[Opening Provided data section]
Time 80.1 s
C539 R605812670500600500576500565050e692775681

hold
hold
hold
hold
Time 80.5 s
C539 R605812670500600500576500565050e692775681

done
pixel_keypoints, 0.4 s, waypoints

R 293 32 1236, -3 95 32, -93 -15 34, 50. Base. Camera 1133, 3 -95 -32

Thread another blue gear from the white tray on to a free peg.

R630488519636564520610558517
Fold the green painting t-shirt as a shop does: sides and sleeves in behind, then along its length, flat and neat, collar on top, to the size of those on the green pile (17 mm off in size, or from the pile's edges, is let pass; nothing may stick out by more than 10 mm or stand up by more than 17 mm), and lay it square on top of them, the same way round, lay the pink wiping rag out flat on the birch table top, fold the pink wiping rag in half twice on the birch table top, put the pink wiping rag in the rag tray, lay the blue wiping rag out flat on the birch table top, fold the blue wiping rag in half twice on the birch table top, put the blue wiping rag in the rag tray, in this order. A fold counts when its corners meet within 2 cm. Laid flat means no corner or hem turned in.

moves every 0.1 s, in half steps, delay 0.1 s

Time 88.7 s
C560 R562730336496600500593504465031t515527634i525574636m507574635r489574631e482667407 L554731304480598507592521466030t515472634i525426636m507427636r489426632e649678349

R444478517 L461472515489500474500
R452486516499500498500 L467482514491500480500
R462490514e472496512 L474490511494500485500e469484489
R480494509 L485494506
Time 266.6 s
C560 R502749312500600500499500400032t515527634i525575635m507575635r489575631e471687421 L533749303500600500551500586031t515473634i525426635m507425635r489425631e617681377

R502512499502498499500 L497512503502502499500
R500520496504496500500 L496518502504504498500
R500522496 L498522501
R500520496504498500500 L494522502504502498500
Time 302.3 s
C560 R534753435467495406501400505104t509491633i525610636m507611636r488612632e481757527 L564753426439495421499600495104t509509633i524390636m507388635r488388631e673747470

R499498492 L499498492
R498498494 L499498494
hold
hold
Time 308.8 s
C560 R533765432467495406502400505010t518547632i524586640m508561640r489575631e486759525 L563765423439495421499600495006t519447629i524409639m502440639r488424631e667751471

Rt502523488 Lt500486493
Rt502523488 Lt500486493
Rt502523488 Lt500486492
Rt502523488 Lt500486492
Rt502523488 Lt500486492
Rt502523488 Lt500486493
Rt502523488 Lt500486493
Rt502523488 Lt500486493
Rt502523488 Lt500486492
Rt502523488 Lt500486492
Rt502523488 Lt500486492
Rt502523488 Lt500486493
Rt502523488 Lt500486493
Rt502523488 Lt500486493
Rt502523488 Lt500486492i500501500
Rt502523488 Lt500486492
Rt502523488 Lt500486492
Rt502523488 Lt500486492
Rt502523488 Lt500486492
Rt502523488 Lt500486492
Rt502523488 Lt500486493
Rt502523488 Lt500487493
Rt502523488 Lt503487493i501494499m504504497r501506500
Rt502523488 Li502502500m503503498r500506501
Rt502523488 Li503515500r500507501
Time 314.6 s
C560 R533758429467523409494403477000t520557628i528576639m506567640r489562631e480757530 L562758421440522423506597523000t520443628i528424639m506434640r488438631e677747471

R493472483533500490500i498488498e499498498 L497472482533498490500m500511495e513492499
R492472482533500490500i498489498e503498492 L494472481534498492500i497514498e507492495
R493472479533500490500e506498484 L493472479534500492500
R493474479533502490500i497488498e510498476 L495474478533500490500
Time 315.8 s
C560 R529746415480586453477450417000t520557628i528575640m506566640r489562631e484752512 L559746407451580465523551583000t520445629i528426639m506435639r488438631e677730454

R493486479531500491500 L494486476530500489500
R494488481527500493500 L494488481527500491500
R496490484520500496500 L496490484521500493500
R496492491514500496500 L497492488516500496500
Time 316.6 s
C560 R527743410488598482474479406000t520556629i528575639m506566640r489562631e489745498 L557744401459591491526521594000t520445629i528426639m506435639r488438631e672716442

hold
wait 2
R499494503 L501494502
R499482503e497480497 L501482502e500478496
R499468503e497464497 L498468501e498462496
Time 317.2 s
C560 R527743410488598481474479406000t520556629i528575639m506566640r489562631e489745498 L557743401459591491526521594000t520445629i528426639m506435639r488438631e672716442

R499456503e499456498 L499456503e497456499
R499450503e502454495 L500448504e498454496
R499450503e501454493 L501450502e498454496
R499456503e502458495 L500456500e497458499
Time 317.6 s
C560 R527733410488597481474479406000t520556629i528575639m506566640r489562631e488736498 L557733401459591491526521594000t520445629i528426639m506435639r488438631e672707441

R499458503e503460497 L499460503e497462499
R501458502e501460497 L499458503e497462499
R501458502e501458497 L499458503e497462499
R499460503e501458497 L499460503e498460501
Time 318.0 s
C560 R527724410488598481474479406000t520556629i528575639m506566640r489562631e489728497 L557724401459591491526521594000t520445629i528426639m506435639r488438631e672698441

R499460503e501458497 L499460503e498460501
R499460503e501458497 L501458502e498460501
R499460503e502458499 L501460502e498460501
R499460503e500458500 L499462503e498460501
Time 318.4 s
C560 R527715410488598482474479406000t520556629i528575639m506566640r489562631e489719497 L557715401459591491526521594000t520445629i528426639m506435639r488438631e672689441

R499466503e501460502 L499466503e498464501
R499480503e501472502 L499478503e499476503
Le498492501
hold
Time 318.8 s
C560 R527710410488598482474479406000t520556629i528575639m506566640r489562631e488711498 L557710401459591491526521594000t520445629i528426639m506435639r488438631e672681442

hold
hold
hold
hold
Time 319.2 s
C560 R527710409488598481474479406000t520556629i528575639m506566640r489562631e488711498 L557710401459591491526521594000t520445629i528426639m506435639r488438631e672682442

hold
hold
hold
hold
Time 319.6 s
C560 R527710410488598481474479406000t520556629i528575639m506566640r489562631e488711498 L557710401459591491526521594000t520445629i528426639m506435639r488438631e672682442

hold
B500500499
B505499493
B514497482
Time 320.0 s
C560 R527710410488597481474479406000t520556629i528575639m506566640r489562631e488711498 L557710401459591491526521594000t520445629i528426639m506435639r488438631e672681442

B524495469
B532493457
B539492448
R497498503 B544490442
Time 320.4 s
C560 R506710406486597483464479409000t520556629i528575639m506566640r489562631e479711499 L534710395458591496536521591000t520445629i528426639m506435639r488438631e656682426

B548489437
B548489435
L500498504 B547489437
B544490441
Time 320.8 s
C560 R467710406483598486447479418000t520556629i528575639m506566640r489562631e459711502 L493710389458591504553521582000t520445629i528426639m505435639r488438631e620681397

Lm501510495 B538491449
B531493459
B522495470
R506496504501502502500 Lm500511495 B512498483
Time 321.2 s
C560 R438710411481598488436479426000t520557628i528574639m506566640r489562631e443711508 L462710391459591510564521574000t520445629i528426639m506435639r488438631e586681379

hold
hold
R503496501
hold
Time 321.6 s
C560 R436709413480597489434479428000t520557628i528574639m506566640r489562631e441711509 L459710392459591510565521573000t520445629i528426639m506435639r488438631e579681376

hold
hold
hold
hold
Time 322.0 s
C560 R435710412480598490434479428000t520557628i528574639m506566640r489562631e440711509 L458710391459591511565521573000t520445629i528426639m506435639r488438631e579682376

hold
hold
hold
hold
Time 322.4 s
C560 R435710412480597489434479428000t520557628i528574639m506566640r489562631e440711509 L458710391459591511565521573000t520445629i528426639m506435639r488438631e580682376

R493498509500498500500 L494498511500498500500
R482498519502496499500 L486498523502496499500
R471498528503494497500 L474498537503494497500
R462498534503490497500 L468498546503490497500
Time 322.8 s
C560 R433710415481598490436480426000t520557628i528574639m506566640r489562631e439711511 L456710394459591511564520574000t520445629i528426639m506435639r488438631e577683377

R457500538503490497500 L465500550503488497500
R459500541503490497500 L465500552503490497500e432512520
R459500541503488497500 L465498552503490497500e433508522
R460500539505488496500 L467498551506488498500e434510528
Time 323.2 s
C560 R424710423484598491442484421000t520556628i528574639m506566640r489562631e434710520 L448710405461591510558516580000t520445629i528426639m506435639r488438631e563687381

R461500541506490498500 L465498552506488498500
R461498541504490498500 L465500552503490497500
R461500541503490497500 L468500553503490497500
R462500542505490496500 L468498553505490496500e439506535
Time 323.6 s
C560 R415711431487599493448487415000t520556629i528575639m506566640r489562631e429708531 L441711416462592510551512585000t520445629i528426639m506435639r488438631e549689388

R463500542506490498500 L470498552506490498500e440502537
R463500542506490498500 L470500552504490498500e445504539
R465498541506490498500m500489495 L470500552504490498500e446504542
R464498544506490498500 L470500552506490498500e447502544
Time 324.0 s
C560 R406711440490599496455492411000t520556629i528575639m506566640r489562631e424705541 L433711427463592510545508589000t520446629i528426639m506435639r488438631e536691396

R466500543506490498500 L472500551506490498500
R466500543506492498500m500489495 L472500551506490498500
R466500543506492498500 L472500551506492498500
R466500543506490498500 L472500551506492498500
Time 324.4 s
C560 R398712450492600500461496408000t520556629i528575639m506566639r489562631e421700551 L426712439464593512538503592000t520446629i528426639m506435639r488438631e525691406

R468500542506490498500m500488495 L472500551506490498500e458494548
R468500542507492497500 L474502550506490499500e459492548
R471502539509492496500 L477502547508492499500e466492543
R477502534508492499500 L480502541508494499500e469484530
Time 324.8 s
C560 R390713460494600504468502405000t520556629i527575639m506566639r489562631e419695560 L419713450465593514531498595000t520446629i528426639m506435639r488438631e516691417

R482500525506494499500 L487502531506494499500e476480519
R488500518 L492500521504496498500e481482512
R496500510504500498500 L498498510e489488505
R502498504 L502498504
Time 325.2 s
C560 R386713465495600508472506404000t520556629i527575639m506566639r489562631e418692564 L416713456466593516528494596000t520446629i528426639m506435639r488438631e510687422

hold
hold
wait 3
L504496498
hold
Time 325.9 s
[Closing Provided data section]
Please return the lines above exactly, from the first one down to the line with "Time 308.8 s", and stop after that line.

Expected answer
Time 80.1 s
C539 R605812670500600500576500565050e692775681

hold
hold
hold
hold
Time 80.5 s
C539 R605812670500600500576500565050e692775681

done
pixel_keypoints, 0.4 s, waypoints

R 293 32 1236, -3 95 32, -93 -15 34, 50. Base. Camera 1133, 3 -95 -32

Thread another blue gear from the white tray on to a free peg.

R630488519636564520610558517
Fold the green painting t-shirt as a shop does: sides and sleeves in behind, then along its length, flat and neat, collar on top, to the size of those on the green pile (17 mm off in size, or from the pile's edges, is let pass; nothing may stick out by more than 10 mm or stand up by more than 17 mm), and lay it square on top of them, the same way round, lay the pink wiping rag out flat on the birch table top, fold the pink wiping rag in half twice on the birch table top, put the pink wiping rag in the rag tray, lay the blue wiping rag out flat on the birch table top, fold the blue wiping rag in half twice on the birch table top, put the blue wiping rag in the rag tray, in this order. A fold counts when its corners meet within 2 cm. Laid flat means no corner or hem turned in.

moves every 0.1 s, in half steps, delay 0.1 s

Time 88.7 s
C560 R562730336496600500593504465031t515527634i525574636m507574635r489574631e482667407 L554731304480598507592521466030t515472634i525426636m507427636r489426632e649678349

R444478517 L461472515489500474500
R452486516499500498500 L467482514491500480500
R462490514e472496512 L474490511494500485500e469484489
R480494509 L485494506
Time 266.6 s
C560 R502749312500600500499500400032t515527634i525575635m507575635r489575631e471687421 L533749303500600500551500586031t515473634i525426635m507425635r489425631e617681377

R502512499502498499500 L497512503502502499500
R500520496504496500500 L496518502504504498500
R500522496 L498522501
R500520496504498500500 L494522502504502498500
Time 302.3 s
C560 R534753435467495406501400505104t509491633i525610636m507611636r488612632e481757527 L564753426439495421499600495104t509509633i524390636m507388635r488388631e673747470

R499498492 L499498492
R498498494 L499498494
hold
hold
Time 308.8 s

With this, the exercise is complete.